Upon returning from the hospital I took part in a few small physical tests. One of them was a leg and arm power test that determined how explosive a player was and also measured our fast twitch fibers.

After dinner, I endured another couple hours of meetings with scouts, coaches and general managers.

Wednesday:

Wednesday was the big one when it came to medical tests.

The players entered single file into a large room and started filling out paperwork of your family medical history. I then went into a private tent and had some extremely personal exams taken. Needless to say, I was put in a very vulnerable state.

Then I received a piece of paper that was filled with columns. I had eight different rooms to attend, with the majority of rooms full of team doctors. Because they could not put all the team doctors in one big room, they were split up, thus making life miserable for us players. Depending on the room, it took upwards of an hour just to get into the room. Once inside, I laid down on a training table and told the doctor of any previous injuries I had suffered.
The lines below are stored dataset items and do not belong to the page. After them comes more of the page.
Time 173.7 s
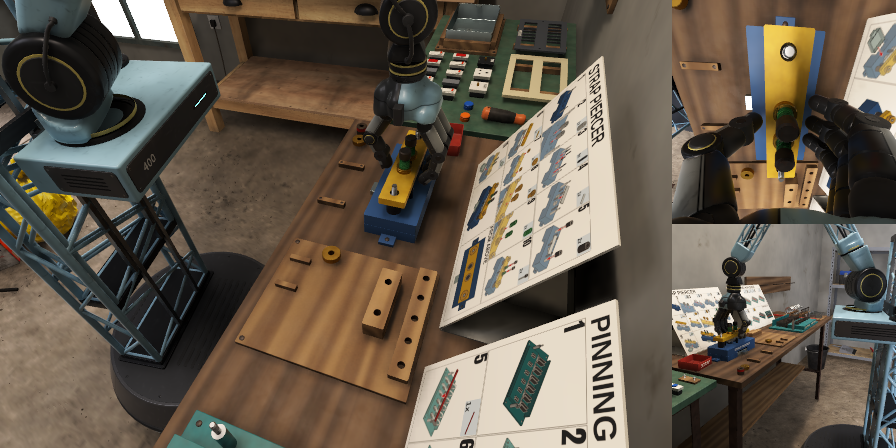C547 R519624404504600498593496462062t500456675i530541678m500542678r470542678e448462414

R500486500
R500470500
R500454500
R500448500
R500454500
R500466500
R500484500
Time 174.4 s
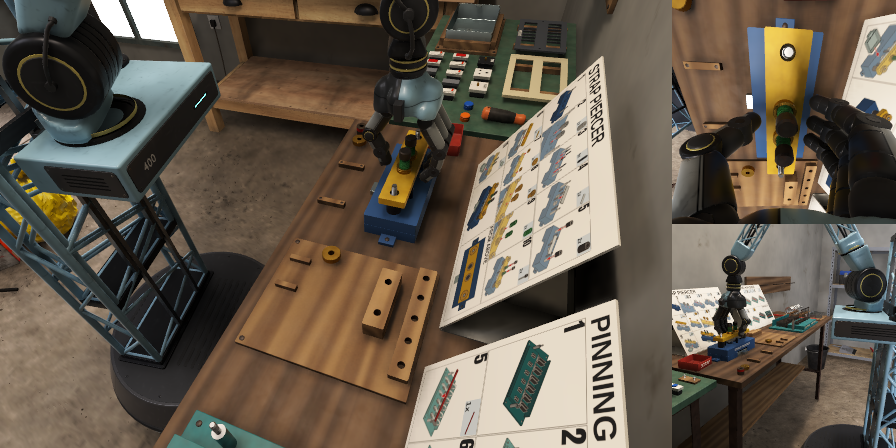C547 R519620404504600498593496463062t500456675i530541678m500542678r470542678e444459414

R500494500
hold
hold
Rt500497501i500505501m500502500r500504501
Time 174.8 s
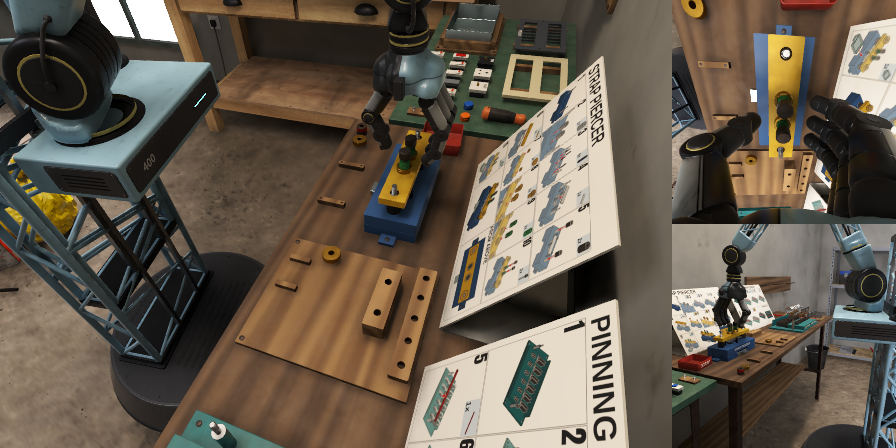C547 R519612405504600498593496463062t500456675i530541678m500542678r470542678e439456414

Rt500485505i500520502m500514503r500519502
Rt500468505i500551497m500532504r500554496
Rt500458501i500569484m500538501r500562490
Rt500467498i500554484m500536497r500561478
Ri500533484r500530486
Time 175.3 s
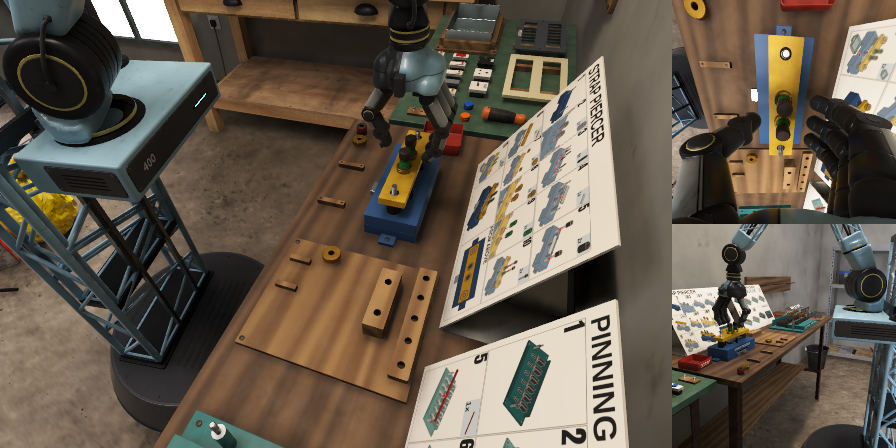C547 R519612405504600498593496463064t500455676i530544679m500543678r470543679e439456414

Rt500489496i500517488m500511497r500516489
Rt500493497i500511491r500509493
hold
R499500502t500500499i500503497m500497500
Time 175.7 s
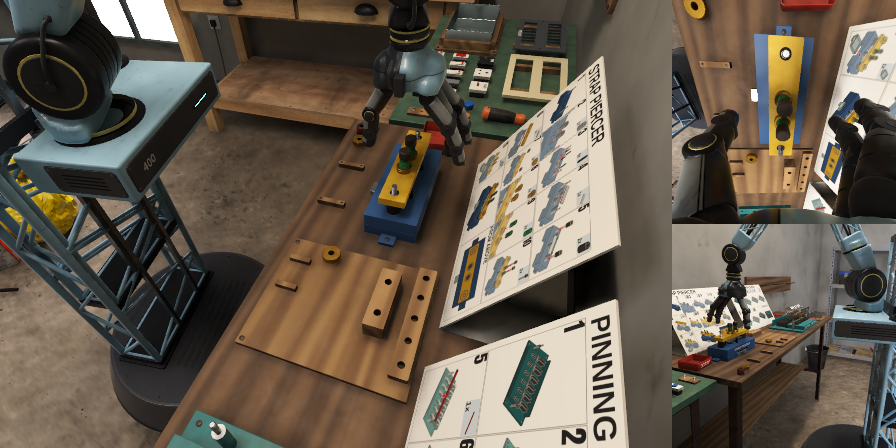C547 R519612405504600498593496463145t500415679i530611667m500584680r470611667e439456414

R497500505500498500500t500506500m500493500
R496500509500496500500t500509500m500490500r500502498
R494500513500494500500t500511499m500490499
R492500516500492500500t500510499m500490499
Embarrassingly, I told the doctors that my most severe injury was a bruised big toe from kicking a cold and hard football as well as some minor quadriceps strains. This revelation generally brought the room into laughter. I guess they were expecting more severe injuries from me.
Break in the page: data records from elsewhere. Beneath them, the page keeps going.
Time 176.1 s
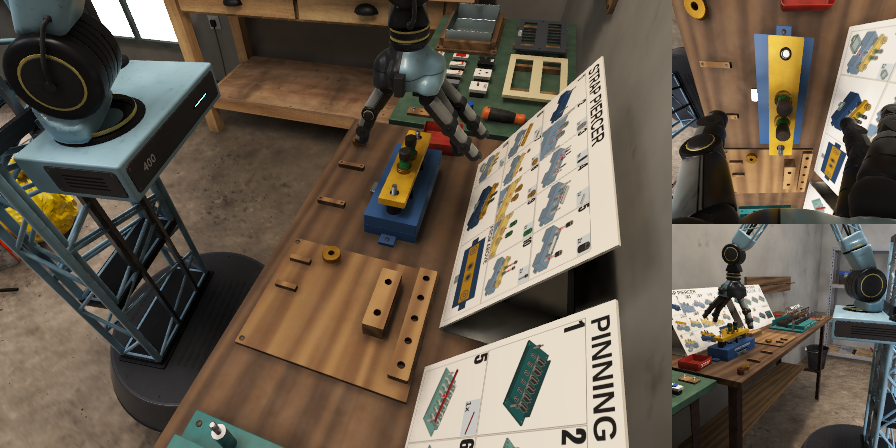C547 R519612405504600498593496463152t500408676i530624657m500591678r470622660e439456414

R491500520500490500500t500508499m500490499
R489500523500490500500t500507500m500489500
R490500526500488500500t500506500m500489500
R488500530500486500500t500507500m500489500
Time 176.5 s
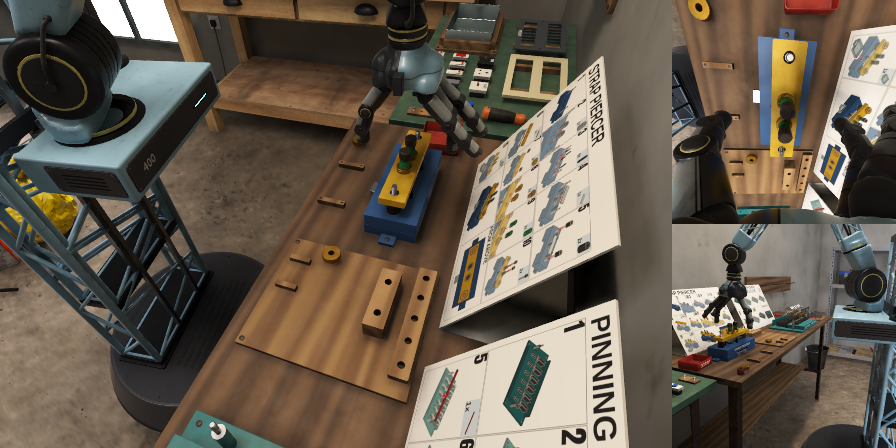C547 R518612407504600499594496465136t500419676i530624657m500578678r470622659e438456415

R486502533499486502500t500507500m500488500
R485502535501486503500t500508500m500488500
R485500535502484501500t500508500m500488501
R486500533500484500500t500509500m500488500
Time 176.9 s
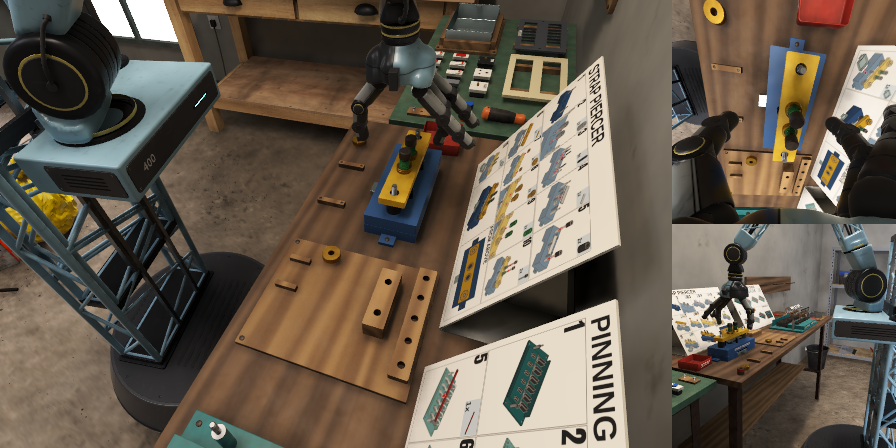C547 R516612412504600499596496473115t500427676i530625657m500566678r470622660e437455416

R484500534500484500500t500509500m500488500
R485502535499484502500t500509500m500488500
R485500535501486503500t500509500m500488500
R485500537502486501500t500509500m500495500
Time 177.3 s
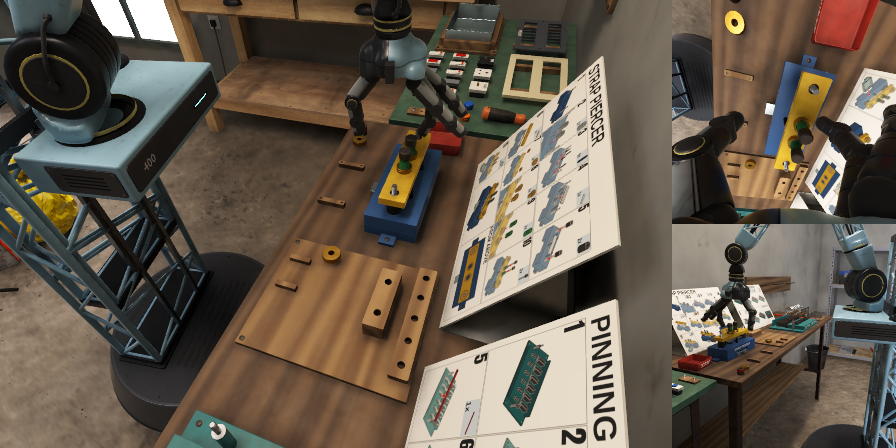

I was also fortunate to then go back to the hospital and take part in a ‘stress test’. My electrocardiogram scan came back with a minor heart murmur that had the team doctors debating whether or not to put me through a stress test. They decided to take the safe approach and put me through it in the end.

‘We Need You To Take A Stress Test’

A stress test is something where players are hooked up with all sorts of chords and made to either run on a treadmill or ride a exercise bike until exhaustion. This process generally takes 20 minutes, with every couple of minutes increasing the speed of the treadmill or velocity of the bike.
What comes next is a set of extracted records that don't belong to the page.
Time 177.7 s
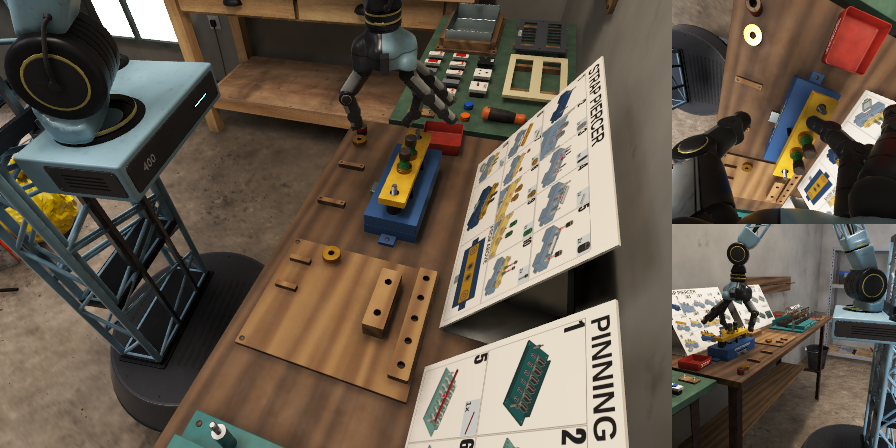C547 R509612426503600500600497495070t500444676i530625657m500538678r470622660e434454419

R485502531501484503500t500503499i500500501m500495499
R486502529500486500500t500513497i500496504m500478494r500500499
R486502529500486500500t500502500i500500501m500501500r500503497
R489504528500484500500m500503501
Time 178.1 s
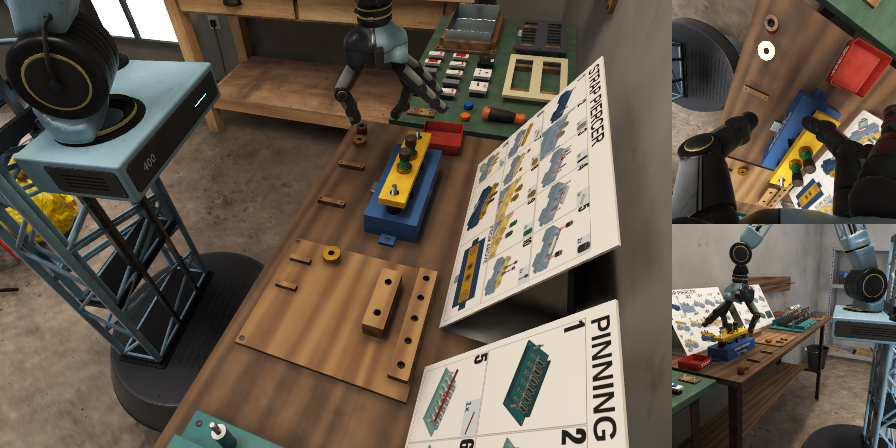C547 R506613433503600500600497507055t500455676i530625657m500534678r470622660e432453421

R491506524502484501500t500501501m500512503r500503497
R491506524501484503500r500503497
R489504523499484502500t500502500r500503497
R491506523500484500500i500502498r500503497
By the time this was over I could barely walk, I was absolutely fatigued.

I passed the test and was cleared to punt footballs (which just so happened to be the next day) despite not being able to feel my legs.

I made sure to hit an ice bath in my hotel room that evening in a final effort to feel capable of punting the next day.

Later on, it was another round of meetings, answering the same questions as the night before.

‘I’m Kicking, Essentially Pigskin’

Thursday:

Thursday morning was the day I turned into a catwalk model.

I stripped down to my underwear and had photos taken of my physique. I was also are measured for your height and weight in front of a gallery of NFL team personnel,  all carrying notebooks and writing every detail down.

Sometime early afternoon was the big show for us specialists. This was when we had a shot to make some money. It was time to showcase our best talent.

Us punters had 15 balls to prove their worth. The kickers have 15 kicks to do the same. Both groups also took part in hitting some kickoffs.

The workout was eerie, it was dead quite inside Lucas Oil Stadium, the home of the Indianapolis Colts. The only sound heard were the thumps of footballs being smacked by both punters and kickers. Occasionally we could hear the breath of the long snapper after he fires balls between his legs.

That evening I went out to dinner with the then-San Diego Chargers special teams coach and then blew off some much need steam. I was relieved it was all over, kicking-wise.

Friday:

The real athletic stuff was supposed to begin the next day. The 40 yard dash, the  L-drill and other speed based drills all went down in front of the scouts.

I however, chose to go home.

Known to Utah fans for waddling down the field like a penguin, I figured that I was better off not participating.

As mentally exhausting as the week was, I would do it all over again if given the opportunity. The experience alone was a once in a lifetime opportunity.

Best of luck to all of the athletes attending the Combine this week, your world is about to crash on top of you but remember, there is always light at the end of the tunnel!